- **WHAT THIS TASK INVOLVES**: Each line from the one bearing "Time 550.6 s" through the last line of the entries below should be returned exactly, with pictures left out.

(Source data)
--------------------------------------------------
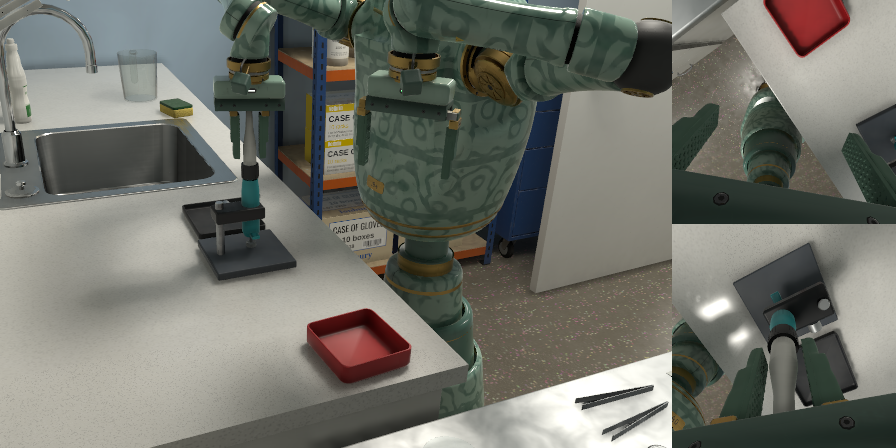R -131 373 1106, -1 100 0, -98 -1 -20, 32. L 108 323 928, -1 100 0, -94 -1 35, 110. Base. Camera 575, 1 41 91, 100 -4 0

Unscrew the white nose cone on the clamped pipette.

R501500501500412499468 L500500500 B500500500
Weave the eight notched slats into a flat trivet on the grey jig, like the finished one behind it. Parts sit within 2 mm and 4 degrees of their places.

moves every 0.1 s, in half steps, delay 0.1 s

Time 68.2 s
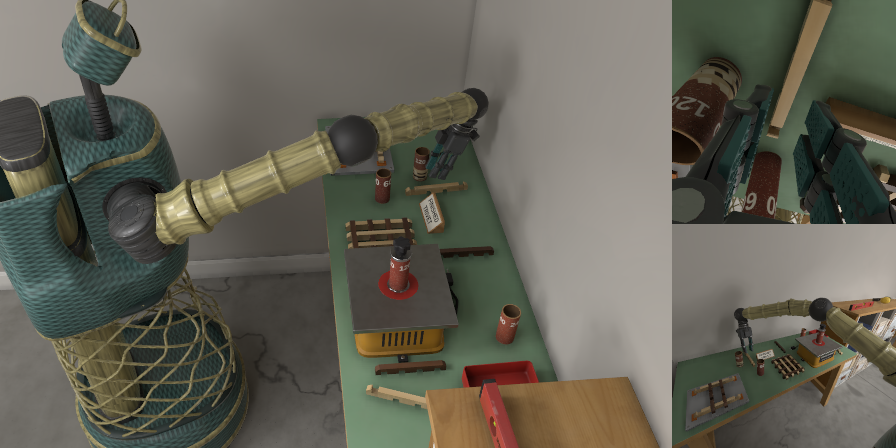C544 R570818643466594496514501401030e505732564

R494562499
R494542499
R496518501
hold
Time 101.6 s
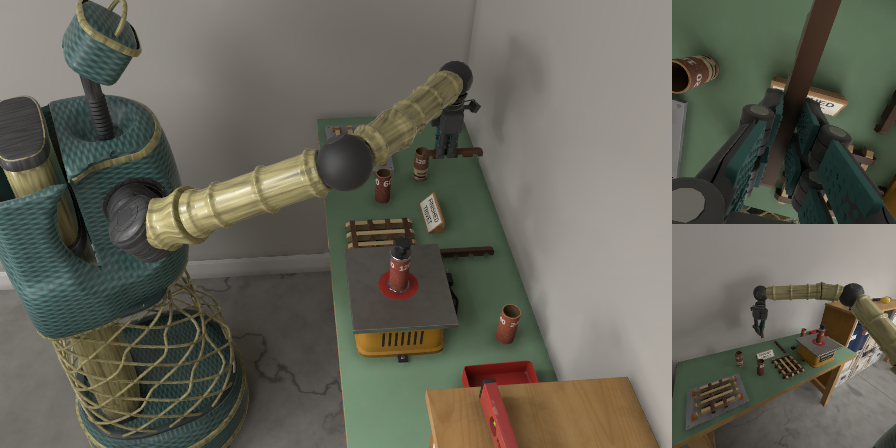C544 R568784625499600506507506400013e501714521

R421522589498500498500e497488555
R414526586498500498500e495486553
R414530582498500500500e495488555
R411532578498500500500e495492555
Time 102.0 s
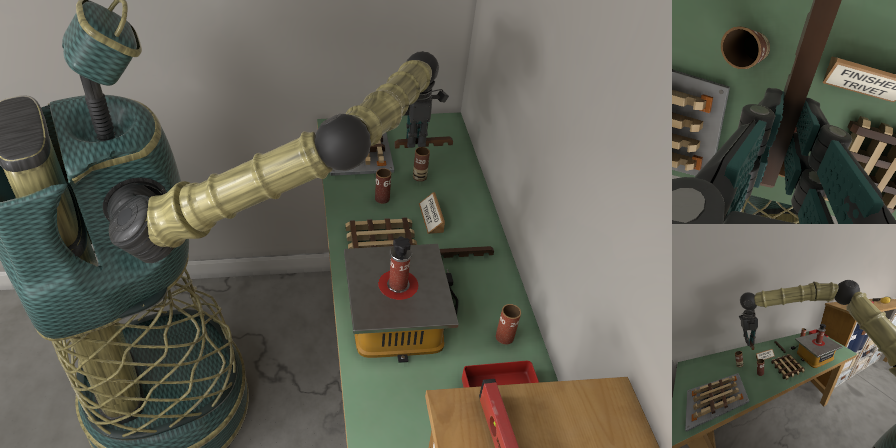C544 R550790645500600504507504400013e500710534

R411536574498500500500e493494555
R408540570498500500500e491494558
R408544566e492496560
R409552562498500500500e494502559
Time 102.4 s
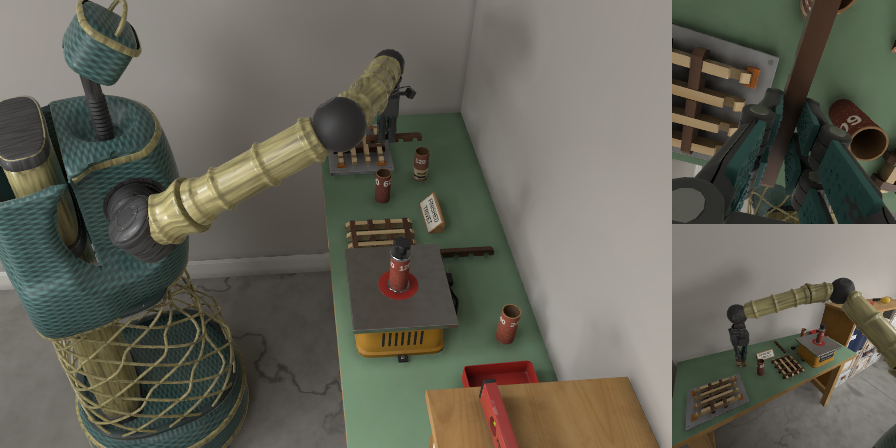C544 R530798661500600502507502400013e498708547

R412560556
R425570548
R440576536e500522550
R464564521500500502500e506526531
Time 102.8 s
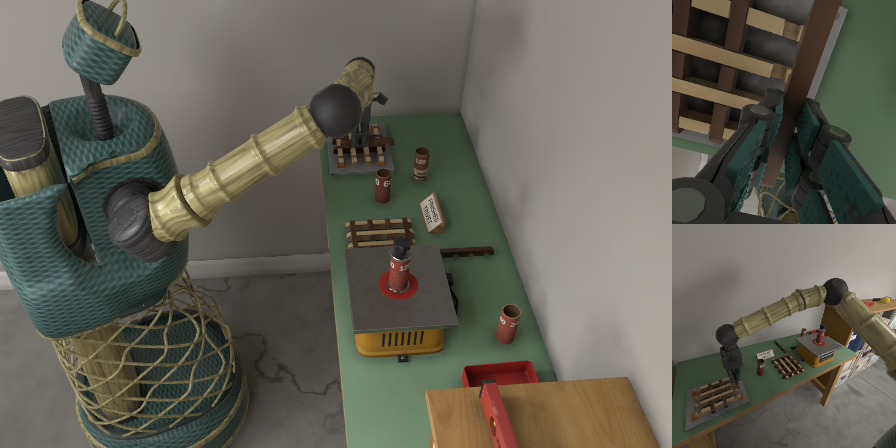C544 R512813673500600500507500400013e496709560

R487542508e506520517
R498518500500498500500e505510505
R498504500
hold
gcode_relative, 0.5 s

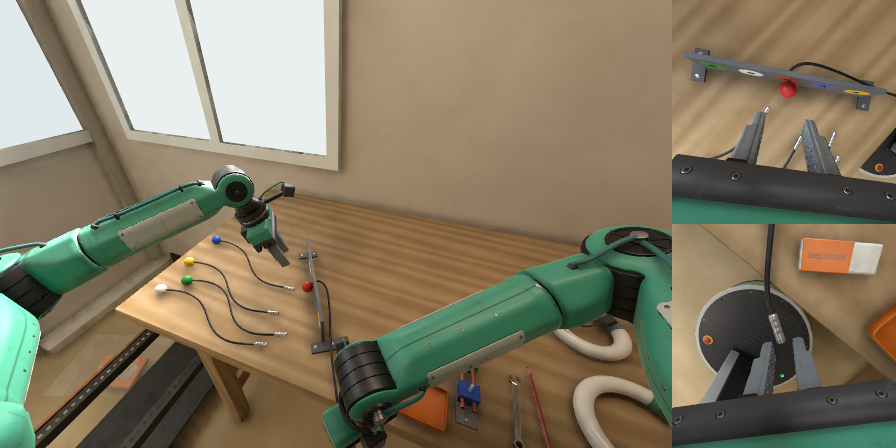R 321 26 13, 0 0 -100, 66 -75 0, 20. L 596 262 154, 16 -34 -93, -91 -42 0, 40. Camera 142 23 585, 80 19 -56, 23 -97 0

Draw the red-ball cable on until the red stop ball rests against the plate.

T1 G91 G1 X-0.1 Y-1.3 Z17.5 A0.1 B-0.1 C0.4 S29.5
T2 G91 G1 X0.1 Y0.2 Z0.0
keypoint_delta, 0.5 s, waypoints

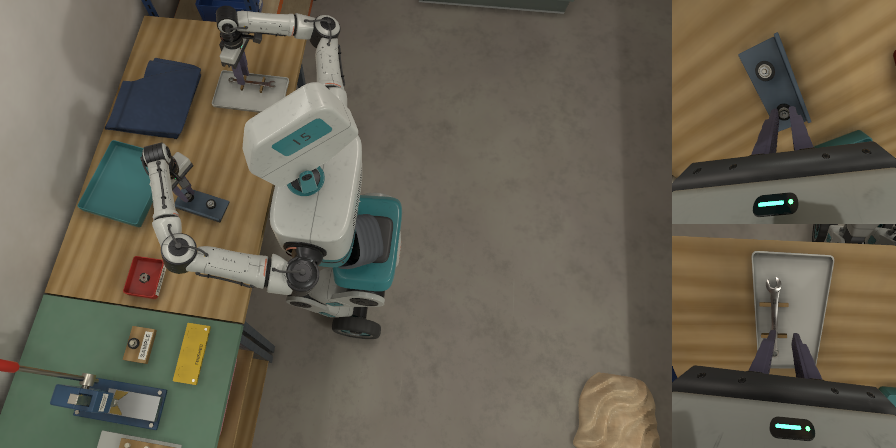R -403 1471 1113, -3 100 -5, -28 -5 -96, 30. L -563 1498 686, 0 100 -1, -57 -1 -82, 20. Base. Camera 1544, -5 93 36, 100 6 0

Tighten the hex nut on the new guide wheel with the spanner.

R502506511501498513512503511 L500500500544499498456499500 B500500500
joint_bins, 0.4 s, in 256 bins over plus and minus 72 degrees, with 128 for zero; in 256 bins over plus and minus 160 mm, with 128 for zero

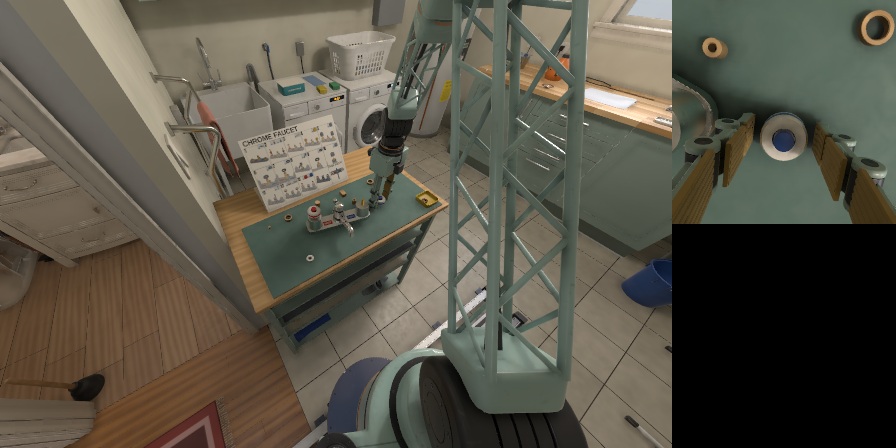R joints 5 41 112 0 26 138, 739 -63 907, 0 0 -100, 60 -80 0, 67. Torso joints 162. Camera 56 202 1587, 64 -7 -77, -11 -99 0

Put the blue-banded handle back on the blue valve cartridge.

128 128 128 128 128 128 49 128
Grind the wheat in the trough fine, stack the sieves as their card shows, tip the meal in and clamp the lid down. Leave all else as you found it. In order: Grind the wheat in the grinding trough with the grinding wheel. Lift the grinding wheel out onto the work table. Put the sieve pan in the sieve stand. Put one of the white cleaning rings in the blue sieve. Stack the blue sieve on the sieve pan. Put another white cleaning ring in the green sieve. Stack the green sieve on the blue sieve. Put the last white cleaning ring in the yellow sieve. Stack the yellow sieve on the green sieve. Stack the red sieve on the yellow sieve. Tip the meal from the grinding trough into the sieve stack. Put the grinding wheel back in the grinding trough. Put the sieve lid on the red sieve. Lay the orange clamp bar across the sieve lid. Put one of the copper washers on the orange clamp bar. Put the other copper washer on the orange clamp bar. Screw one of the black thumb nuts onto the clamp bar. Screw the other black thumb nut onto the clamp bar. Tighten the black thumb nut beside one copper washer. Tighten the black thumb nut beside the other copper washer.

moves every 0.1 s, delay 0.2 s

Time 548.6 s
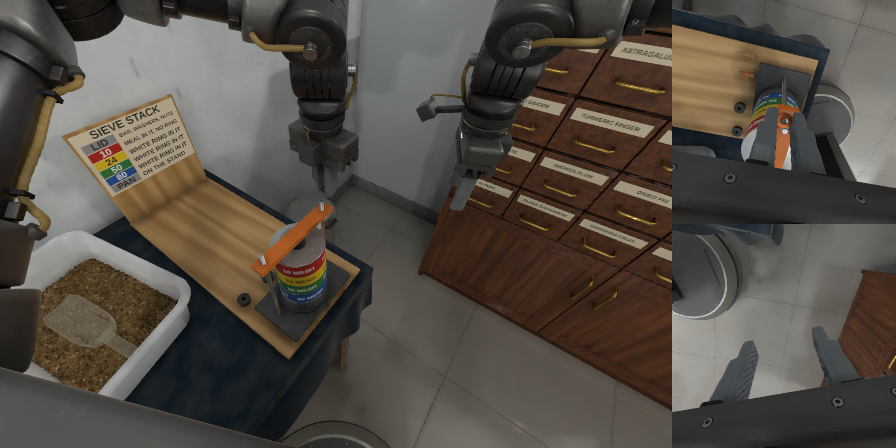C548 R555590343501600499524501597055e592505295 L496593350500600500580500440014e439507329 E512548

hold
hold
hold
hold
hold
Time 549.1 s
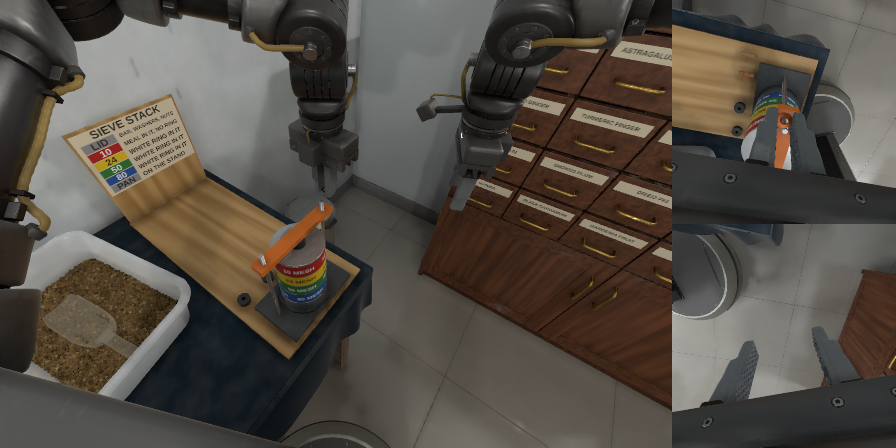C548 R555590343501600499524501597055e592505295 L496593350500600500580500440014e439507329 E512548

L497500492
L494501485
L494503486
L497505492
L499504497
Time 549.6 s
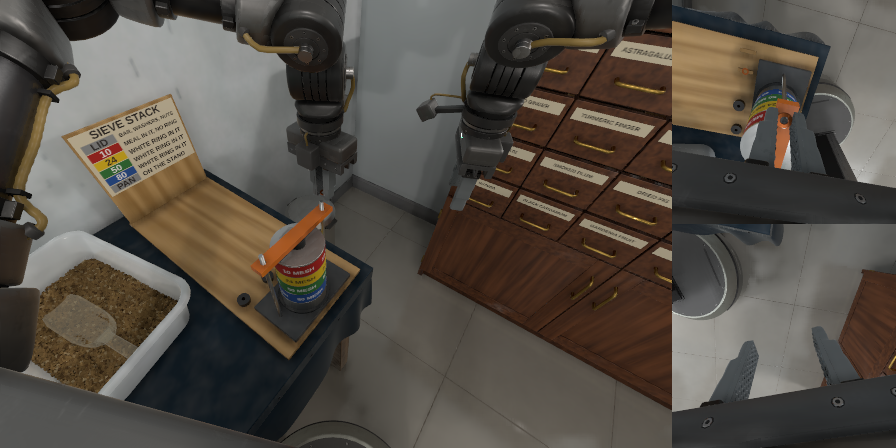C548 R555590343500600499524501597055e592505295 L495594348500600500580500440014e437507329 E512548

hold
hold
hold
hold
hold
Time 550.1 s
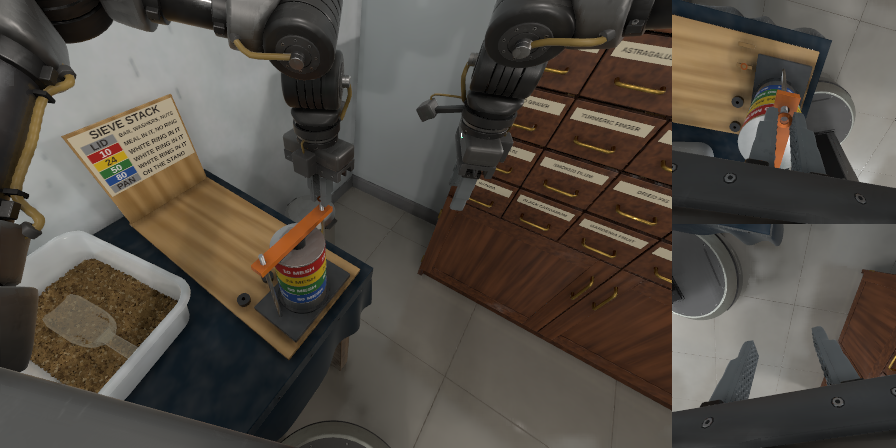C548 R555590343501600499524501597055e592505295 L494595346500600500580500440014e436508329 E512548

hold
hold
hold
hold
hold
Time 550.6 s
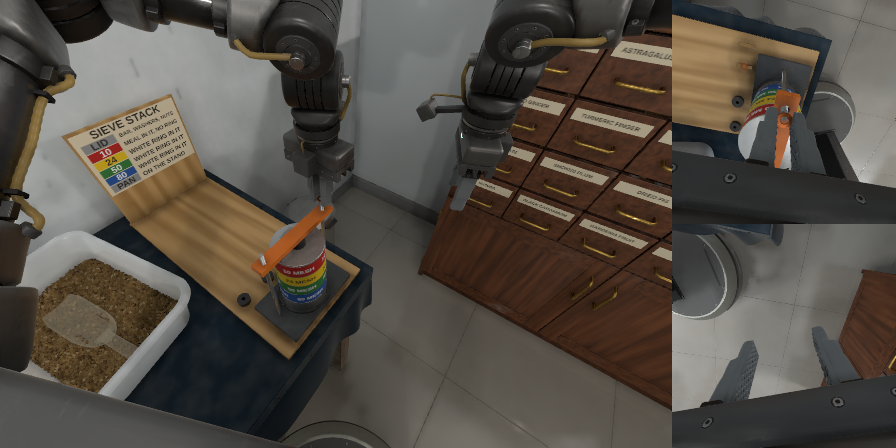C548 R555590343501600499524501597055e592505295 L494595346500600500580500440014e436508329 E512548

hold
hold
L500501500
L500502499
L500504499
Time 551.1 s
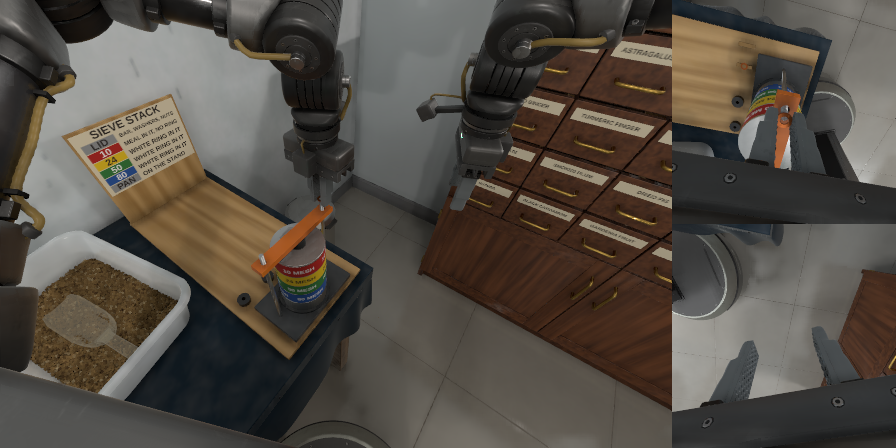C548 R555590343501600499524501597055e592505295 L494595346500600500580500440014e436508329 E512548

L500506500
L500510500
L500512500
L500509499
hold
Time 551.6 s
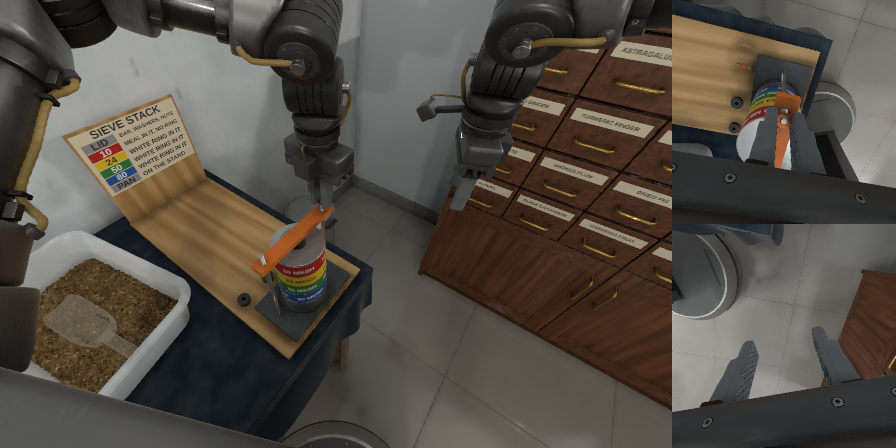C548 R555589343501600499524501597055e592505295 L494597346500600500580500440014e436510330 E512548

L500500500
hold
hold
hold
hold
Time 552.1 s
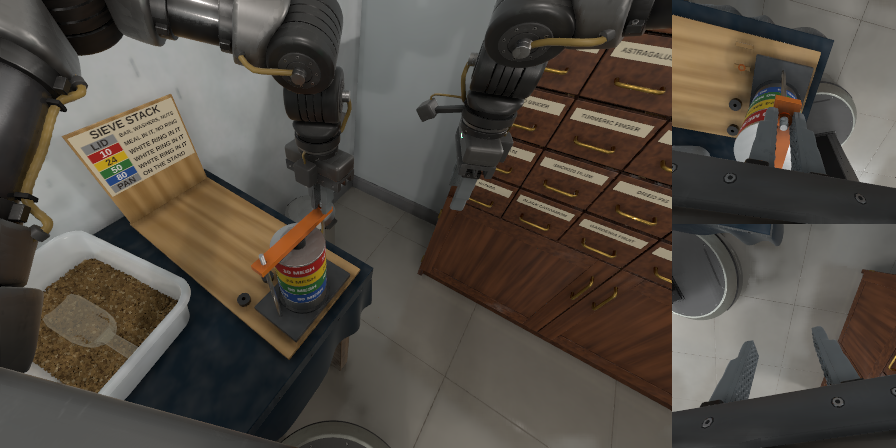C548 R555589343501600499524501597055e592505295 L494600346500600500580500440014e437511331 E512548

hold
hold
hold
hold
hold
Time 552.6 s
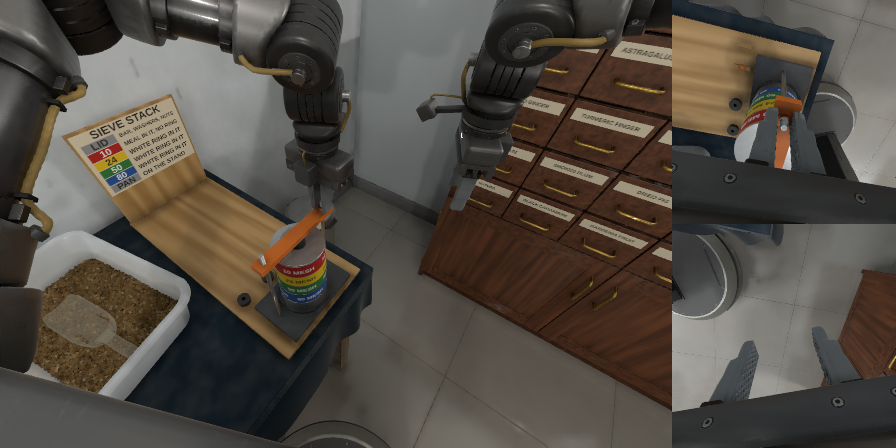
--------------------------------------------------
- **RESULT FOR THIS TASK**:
Time 550.6 s
C548 R555590343501600499524501597055e592505295 L494595346500600500580500440014e436508329 E512548

hold
hold
L500501500
L500502499
L500504499
Time 551.1 s
C548 R555590343501600499524501597055e592505295 L494595346500600500580500440014e436508329 E512548

L500506500
L500510500
L500512500
L500509499
hold
Time 551.6 s
C548 R555589343501600499524501597055e592505295 L494597346500600500580500440014e436510330 E512548

L500500500
hold
hold
hold
hold
Time 552.1 s
C548 R555589343501600499524501597055e592505295 L494600346500600500580500440014e437511331 E512548

hold
hold
hold
hold
hold
Time 552.6 s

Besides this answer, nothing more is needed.